John Machin · Feb 23, 2007

Sorry, I fell face down on the Send button

To check all .py files in the current directory, modify Peter's code
like this:

import glob
for filename in glob.glob('*.py'):
content = open(filename).read()

maybe that UnicodeDecodeError should be ...Encode...
and change the print statement to cater for filename being variable.

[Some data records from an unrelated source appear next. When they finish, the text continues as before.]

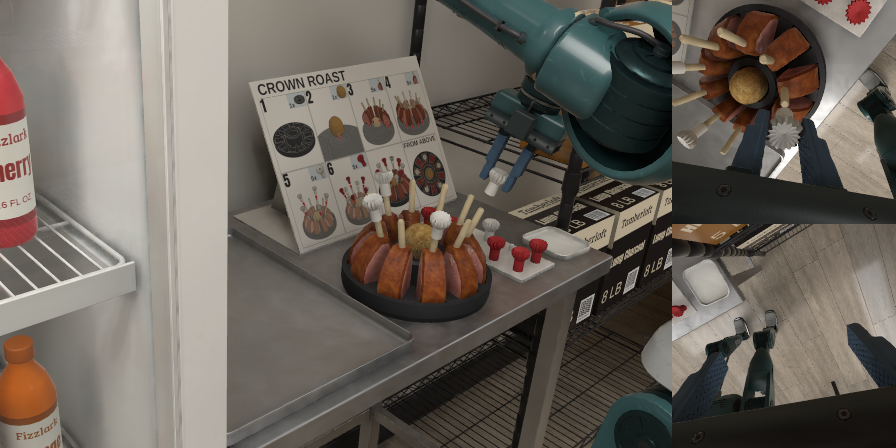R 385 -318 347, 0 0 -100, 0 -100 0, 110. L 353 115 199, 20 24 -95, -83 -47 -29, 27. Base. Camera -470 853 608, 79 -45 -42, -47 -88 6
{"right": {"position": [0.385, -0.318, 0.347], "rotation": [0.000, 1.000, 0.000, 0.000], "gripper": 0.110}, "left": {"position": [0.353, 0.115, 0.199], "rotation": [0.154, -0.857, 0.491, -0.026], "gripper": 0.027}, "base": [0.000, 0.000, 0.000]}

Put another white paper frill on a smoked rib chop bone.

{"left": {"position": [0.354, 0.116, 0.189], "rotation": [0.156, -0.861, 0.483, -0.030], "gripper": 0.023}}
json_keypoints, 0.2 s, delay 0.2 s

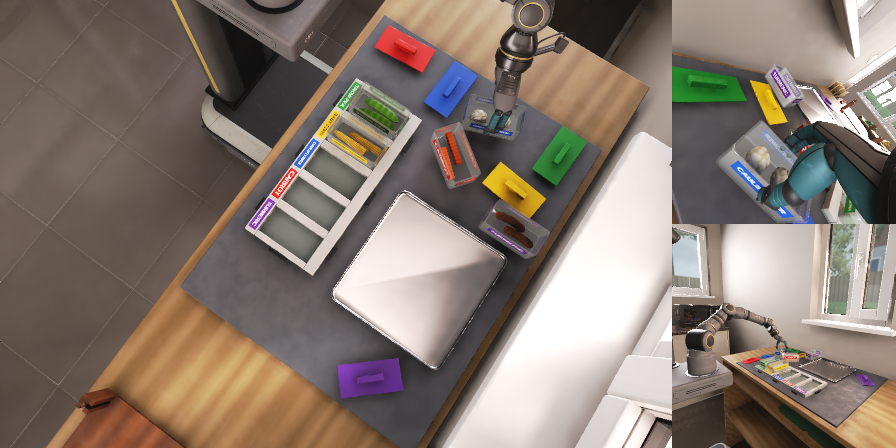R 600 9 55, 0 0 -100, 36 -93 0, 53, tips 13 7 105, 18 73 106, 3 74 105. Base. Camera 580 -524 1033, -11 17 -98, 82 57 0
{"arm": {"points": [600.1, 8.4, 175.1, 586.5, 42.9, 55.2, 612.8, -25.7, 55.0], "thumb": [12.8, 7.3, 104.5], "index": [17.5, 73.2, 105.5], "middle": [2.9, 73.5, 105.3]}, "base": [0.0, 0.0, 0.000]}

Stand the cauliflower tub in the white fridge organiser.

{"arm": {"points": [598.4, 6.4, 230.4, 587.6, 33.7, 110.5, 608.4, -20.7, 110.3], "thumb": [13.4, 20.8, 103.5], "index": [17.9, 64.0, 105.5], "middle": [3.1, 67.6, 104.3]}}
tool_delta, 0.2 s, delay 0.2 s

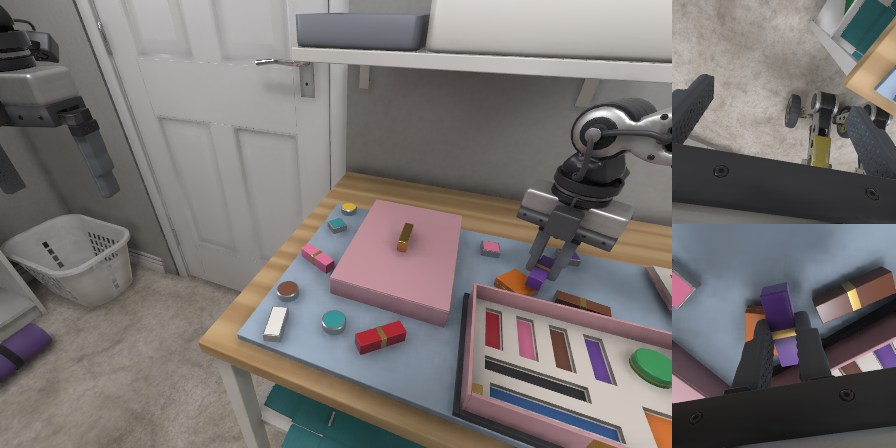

If you have hundreds of .py files in the same directory, you'd better
modify the code further to explicitly close each file.

HTH,
John

John Machin · Feb 23, 2007

The next problem will be that non-text files will contain non-ASCII
characters (bytes). The other 'issue' is that OP didn't say how large
the files were, so .read() might be a problem.

-Larry

The way I read it, the OP's problem is to determine in one big hit
which Python source files need a

# coding: whatever

line up the front to stop Python 2.5 complaining ... I hope none of
them are so big as to choke .read()

Cheers,
John

Tim Arnold · Feb 23, 2007

Peter Bengtsson said:
How about something like this:
content = open('file.py').read()
try:
content.encode('ascii')
except UnicodeDecodeError:
print "file.py contains non-ascii characters"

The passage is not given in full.